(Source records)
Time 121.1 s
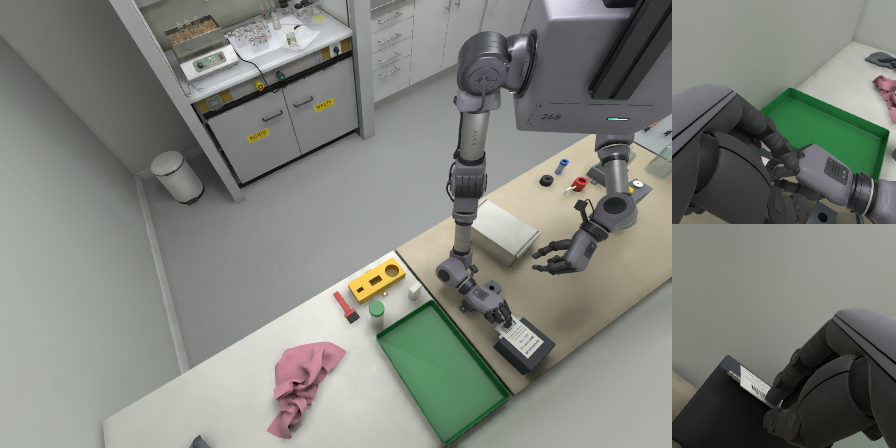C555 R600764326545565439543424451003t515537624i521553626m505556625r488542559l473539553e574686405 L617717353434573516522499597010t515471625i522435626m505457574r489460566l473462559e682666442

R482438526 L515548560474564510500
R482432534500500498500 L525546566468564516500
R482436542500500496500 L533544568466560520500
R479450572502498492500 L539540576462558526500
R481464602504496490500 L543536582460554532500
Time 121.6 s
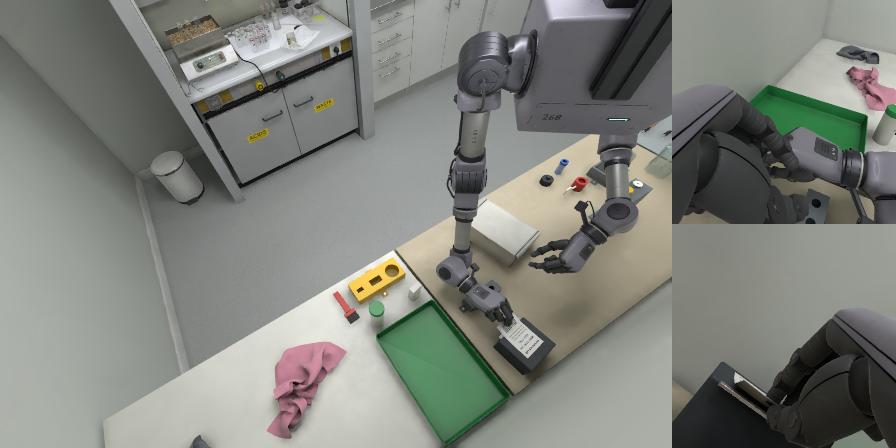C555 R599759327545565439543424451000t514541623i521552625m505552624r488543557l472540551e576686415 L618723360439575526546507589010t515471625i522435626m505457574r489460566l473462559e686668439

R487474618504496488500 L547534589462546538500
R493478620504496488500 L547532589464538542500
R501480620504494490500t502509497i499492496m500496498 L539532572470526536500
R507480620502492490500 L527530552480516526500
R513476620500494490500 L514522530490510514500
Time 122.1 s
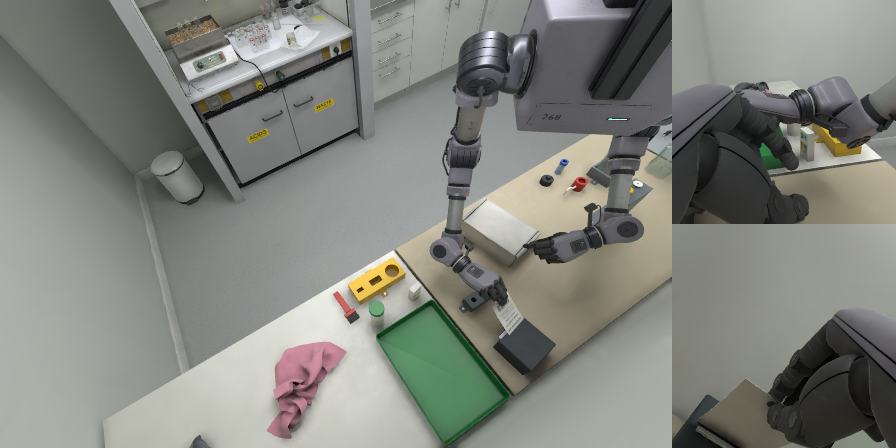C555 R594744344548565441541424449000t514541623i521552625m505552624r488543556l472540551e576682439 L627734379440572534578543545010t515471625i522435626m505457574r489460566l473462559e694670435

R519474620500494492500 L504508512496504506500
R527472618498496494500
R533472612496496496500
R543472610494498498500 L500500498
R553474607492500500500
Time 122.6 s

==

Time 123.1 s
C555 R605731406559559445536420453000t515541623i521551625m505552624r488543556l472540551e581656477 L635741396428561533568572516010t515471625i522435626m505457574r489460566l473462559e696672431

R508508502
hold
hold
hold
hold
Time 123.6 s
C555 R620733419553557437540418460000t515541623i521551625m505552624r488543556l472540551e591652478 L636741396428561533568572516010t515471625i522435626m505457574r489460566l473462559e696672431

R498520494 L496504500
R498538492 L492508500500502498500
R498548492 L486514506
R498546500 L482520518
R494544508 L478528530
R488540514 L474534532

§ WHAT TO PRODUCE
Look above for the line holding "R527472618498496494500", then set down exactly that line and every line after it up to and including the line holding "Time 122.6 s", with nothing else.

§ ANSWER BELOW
R527472618498496494500
R533472612496496496500
R543472610494498498500 L500500498
R553474607492500500500
Time 122.6 s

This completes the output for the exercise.